From Obamacare to Medicare for All: Easier said than done

Medicare for AllA Medicare for All health system [aka “single-payer”] would be a great step forward for the US. But how difficult will it be to get from here to there?

A recent analysis by Charles Gaba yields important insights into the difficulties of making that transition. Gaba’s article focuses on one state—Texas. Using Texas as an example, Gaba shows that the logistics will be extremely touchy—and not just in a political way.

The biggest obstacle to transitioning from our current mix of employer-based and healthcare-exchange-based system, says Gaba, is “that at least a half a million people currently work directly for health insurance carriers, plus (I’m guessing) another couple million in directly related services.”

To illustrate this point, Gaba lists every company that offered private health insurance policies in the state of Texas as of 2014. There are 163 of them.

…The point is that moving to single payer (again, assuming that included replacing all private policies for everyone and assuming that it would be a comprehensive policy which didn’t leave room for supplemental coverage) would mean that every one of these companies would go out of business…or at least shut down a major division of their operations in the cases of companies which also sell life/auto/homeowners/etc.

Gaba says that, in the long run, he has no problem with the ultimate shutdown of these companies, because he sees “the very concept of profit-based health insurance as troubling and unnecessary.”

At the same time, however, these are real people working for real companies, and very few of them are the Fat Cat Multi-Million Dollar CEOs that we all despise.

If the idea is that the federal government would hire these 500,000 people (that’s nationally; I assume it’s more like 50K or so in Texas specifically) to handle the government-run equivalent of their current job, that’s fine, but we’d better make sure to take that into consideration. What happens to multi-year legal contracts between these companies and the healthcare providers? What’s the economic impact of 160 companies being shut down in one state alone? How much transition time would be needed to do all of this? Then multiply that by 50.
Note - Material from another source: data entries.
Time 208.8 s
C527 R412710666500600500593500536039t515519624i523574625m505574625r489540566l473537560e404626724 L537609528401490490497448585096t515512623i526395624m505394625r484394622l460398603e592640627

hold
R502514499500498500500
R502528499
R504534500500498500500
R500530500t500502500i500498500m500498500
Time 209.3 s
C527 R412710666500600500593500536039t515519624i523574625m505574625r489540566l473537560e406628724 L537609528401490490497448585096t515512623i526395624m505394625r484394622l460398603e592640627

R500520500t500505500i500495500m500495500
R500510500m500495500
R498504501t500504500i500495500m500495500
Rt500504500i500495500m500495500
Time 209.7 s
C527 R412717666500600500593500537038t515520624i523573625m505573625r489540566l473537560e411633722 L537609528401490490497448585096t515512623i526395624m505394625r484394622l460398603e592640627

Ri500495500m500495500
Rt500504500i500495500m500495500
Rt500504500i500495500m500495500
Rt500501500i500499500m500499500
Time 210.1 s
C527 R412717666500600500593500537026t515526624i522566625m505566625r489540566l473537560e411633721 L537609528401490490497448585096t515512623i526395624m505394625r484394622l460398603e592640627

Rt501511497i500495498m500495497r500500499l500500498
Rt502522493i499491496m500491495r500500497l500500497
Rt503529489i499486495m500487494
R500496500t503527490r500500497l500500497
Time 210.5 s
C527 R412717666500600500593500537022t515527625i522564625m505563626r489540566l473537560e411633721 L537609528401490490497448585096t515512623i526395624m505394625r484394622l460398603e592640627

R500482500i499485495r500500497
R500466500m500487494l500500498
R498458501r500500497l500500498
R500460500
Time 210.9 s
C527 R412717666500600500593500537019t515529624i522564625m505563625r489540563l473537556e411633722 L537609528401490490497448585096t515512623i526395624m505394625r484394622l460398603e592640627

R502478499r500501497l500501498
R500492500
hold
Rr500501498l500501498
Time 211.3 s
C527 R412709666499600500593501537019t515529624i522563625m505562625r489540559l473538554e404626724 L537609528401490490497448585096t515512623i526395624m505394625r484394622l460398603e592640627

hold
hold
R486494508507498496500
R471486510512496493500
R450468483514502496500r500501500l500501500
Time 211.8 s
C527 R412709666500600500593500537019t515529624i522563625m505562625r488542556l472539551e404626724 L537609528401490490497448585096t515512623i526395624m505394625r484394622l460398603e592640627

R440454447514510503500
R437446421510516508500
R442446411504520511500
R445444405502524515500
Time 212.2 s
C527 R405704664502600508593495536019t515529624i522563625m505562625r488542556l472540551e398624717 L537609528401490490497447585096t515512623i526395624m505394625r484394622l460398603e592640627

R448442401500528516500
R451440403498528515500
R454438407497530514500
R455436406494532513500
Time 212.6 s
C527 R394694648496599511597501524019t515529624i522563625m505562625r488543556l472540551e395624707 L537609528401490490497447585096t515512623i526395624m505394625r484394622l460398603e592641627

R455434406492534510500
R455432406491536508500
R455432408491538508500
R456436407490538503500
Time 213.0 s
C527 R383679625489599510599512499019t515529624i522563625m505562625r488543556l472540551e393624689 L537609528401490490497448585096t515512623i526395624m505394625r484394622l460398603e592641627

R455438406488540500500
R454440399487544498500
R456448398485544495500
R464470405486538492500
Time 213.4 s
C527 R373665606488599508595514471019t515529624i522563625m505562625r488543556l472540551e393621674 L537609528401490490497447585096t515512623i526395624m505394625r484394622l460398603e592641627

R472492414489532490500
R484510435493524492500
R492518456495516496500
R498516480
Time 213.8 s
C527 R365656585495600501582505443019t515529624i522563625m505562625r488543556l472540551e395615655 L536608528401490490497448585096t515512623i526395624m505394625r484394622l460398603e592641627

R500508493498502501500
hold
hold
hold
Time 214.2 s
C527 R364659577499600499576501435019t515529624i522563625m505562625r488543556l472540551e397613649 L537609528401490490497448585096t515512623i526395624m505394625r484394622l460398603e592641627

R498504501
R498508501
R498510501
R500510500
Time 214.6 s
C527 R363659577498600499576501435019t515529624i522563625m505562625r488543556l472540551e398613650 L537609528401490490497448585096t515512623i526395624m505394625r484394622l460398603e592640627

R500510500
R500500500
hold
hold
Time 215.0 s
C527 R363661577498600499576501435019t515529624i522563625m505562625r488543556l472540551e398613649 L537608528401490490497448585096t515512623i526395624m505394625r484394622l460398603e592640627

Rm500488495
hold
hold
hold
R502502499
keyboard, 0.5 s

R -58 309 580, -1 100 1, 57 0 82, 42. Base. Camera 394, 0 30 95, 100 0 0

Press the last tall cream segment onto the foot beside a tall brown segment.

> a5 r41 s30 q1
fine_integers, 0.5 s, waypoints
Then we need to add in the political realities and the still-unanswered question of whether moving to Medicare for All would be more cost-effective/ less expensive, notes Gaba.

It’s not impossible, he says. But we have to factor in…

“…the sheer logistics and real-world impact that making this move would have. I simply see no way of it happening over the course of a few years even if all of the political and economic winds were all lined up perfectly for that entire period of time.”

That bit about putting all those health-insurance workers out of jobs is very compelling. It’s an argument that often gets lost in the political shuffle. I’m in full sympathy with Bernie Sanders’ desire to get the profit motive out of something that–as he said on Fox TV’s Town Hall last night–is a human right. But Sanders–and all of us who want Medicare for All–need to talk about it in a much more pragmatic way.